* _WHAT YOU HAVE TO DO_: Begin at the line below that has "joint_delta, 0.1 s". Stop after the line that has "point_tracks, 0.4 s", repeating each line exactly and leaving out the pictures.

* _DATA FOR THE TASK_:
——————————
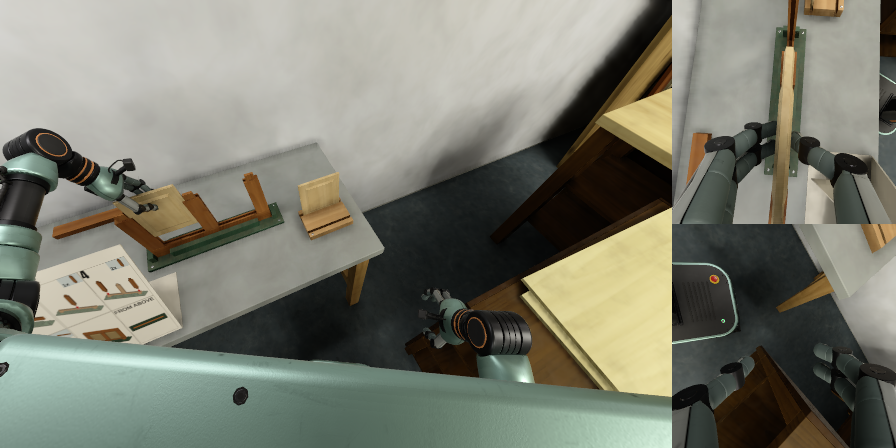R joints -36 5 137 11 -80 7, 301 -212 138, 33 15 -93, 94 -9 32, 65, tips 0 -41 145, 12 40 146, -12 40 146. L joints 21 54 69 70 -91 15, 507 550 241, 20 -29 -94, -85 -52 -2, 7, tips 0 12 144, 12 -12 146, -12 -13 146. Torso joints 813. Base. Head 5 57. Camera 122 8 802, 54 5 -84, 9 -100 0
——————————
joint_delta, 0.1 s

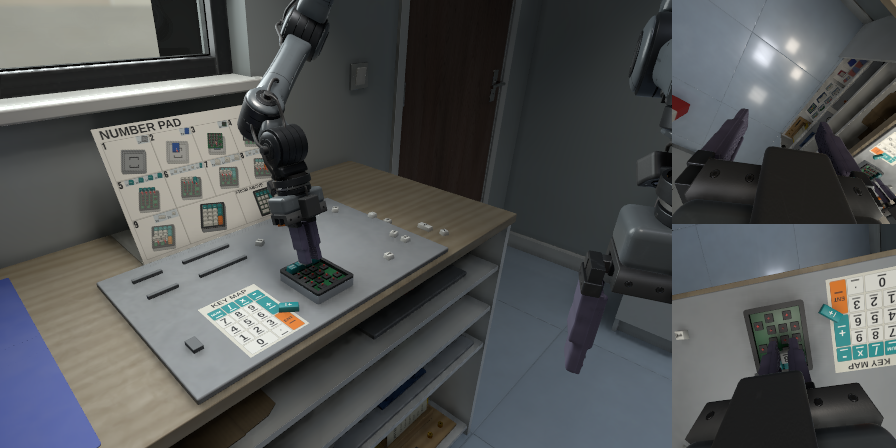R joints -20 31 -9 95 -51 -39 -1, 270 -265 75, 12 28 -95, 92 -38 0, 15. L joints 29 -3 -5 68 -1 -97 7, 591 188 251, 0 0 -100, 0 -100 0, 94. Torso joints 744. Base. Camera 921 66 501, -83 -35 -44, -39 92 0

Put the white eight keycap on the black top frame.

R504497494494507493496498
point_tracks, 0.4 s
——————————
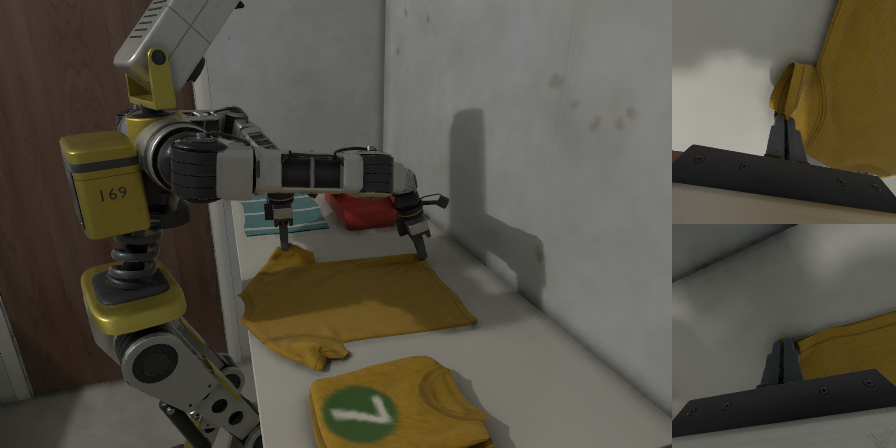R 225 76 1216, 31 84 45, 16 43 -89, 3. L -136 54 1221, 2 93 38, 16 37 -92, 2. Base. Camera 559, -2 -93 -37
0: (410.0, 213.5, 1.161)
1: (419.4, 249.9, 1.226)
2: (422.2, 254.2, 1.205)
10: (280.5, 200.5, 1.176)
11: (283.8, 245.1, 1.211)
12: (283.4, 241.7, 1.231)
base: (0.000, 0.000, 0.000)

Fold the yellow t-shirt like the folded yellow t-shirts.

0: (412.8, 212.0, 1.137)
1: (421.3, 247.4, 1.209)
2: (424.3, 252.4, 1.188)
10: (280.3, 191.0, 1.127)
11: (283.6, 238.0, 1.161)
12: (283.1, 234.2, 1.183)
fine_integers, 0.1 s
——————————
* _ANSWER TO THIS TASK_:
joint_delta, 0.1 s

R joints -20 31 -9 95 -51 -39 -1, 270 -265 75, 12 28 -95, 92 -38 0, 15. L joints 29 -3 -5 68 -1 -97 7, 591 188 251, 0 0 -100, 0 -100 0, 94. Torso joints 744. Base. Camera 921 66 501, -83 -35 -44, -39 92 0

Put the white eight keycap on the black top frame.

R504497494494507493496498
point_tracks, 0.4 s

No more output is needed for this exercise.